7. Il appartient au juge de l’excès de pouvoir, saisi d’un moyen en ce sens, de rechercher si les motifs qu’invoque l’autorité compétente sont de nature à justifier légalement dans son principe et sa durée la décision d’interdiction de retour et si la décision ne porte pas au droit de l’étranger au respect de sa vie privée et familiale garanti par l’article 8 de la convention européenne de sauvegarde des droits de l’homme et des libertés fondamentales une atteinte disproportionnée aux buts en vue desquels elle a été prise. En revanche, lorsqu’il est saisi d’un moyen le conduisant à apprécier les conséquences de la mesure d’interdiction de retour sur la situation personnelle de l’étranger et que sont invoquées des circonstances étrangères aux quatre critères posés par les dispositions précitées, il incombe seulement au juge de l’excès de pouvoir de s’assurer que l’autorité compétente n’a pas commis d’erreur manifeste d’appréciation.
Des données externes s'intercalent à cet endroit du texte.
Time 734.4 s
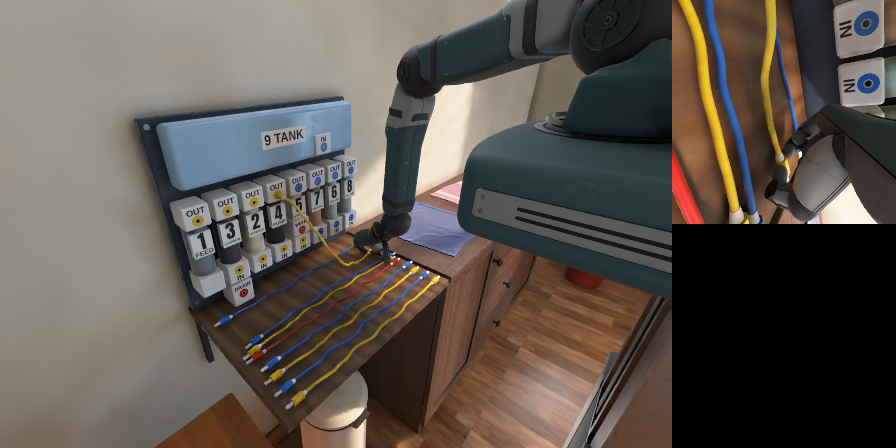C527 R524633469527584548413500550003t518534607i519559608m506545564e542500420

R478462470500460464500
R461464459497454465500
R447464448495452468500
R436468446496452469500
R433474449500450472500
8. En premier lieu, Mme A… n’ayant invoqué que des circonstances qui ne sont pas étrangères aux quatre critères prévus par la loi, il appartient au tribunal de rechercher si les motifs qu’invoque l’autorité compétente sont de nature à justifier légalement dans son principe et sa durée la décision d’interdiction de retour.
9. Ainsi qu’il a été exposé, la présence de Mme A… en France est particulièrement récente, ses attaches privées et familiales se trouvent en Guinée et ses liens avec la France se concentrent sur la présence du père de son fils, résidant de manière régulière sur le territoire, mais qui, ainsi qu’il a été dit, ne relève pas des dispositions de l’article L. 423-23 du code de l’entrée et du séjour des étrangers et du droit d’asile. Par suite, alors même que sa présence ne représente aucune menace à l’ordre public et qu’elle n’a pas fait l’objet d’une précédente mesure d’éloignement, le préfet de la Haute-Vienne a pu légalement prononcer à son encontre une interdiction de retour sur le territoire français d’une durée d’un an.
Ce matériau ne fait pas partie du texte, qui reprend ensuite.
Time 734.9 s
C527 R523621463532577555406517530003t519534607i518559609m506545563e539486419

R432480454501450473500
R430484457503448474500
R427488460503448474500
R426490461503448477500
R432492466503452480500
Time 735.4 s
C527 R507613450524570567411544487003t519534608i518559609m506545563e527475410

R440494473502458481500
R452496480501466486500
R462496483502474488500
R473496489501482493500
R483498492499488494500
10. En second lieu, pour les mêmes motifs que ceux exposés dans le cadre de l’examen de la légalité de l’obligation de quitter le territoire français au point 4, le moyen tiré de la méconnaissance des articles 8 de la convention européenne de sauvegarde des droits de l’homme et des libertés fondamentales et 3-1 de la convention internationale relative aux droits de l’enfant doit être écarté ainsi que le moyen tiré de l’erreur manifeste d’appréciation.
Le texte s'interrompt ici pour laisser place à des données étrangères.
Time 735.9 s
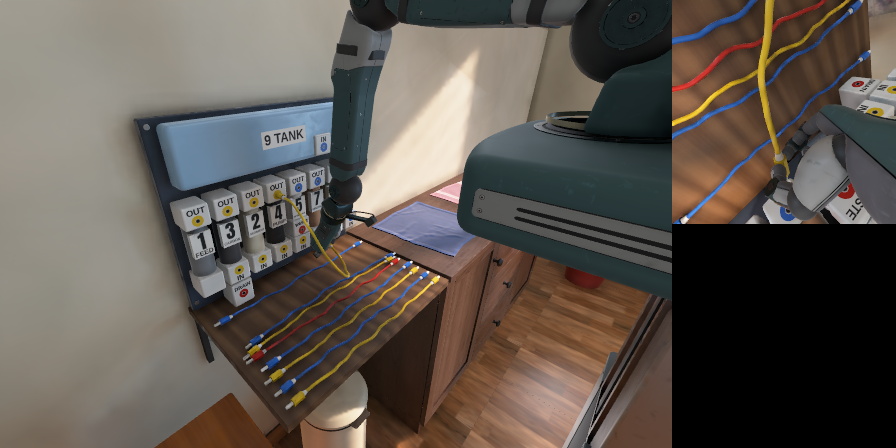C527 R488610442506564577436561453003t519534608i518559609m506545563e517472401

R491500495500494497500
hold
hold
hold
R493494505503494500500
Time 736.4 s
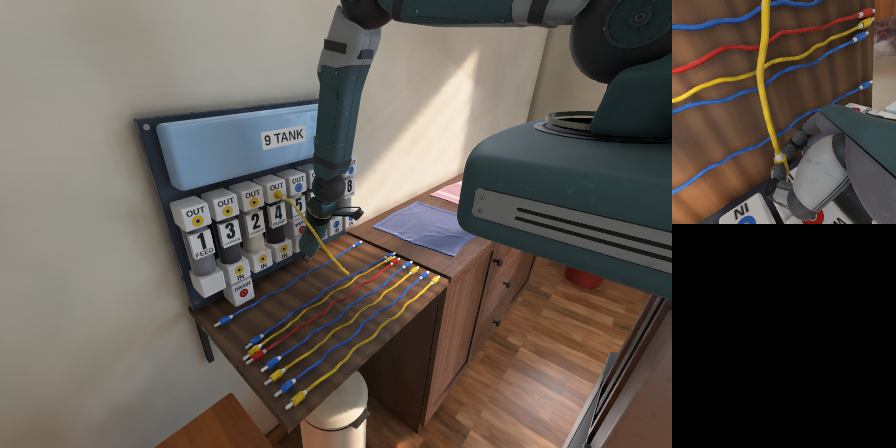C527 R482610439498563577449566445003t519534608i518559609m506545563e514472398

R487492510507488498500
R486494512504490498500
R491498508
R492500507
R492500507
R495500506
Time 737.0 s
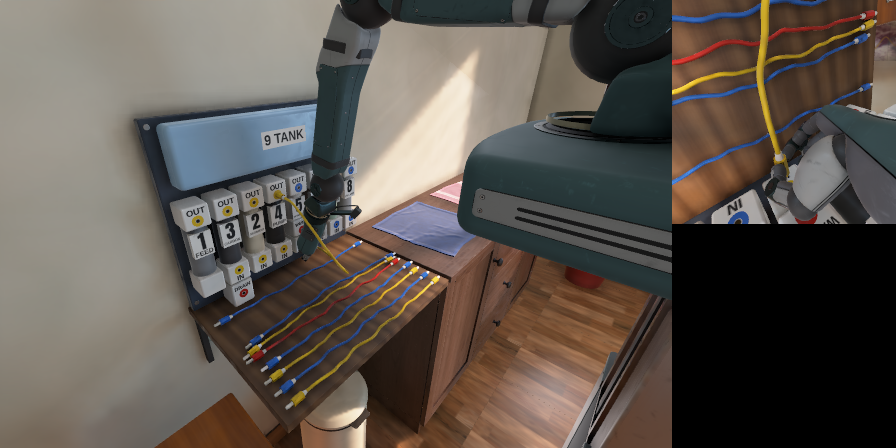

11. Il résulte de tout ce qui précède que les conclusions à fin d’annulation de la requête de Mme A…, ainsi que, par voie de conséquence, ses conclusions aux fins d’injonction et d’application des dispositions combinées de l’article 37 de la loi du 10 juillet 1991 et de l’article L. 761-1 du code de justice administrative, ne peuvent qu’être rejetées.
12. Dans les circonstances de l’espèce, il n’y a pas lieu de faire droit aux conclusions présentées au titre de l’article L. 761-1 du code de justice administrative par le préfet de la Haute-Vienne, lequel n’est pas représenté par un avocat et ne justifie pas des frais exposés.
D E C I D E :
Article 1er
:
La requête de Mme A… est rejetée.
Article 2
:
Les conclusions présentées par le préfet de la Haute-Vienne au titre de l’article L. 761-1 du code de justice administrative sont rejetées.
Article 3
:
Le présent jugement sera notifié à Mme B… A…, à Me Marty et au préfet de la Haute-Vienne.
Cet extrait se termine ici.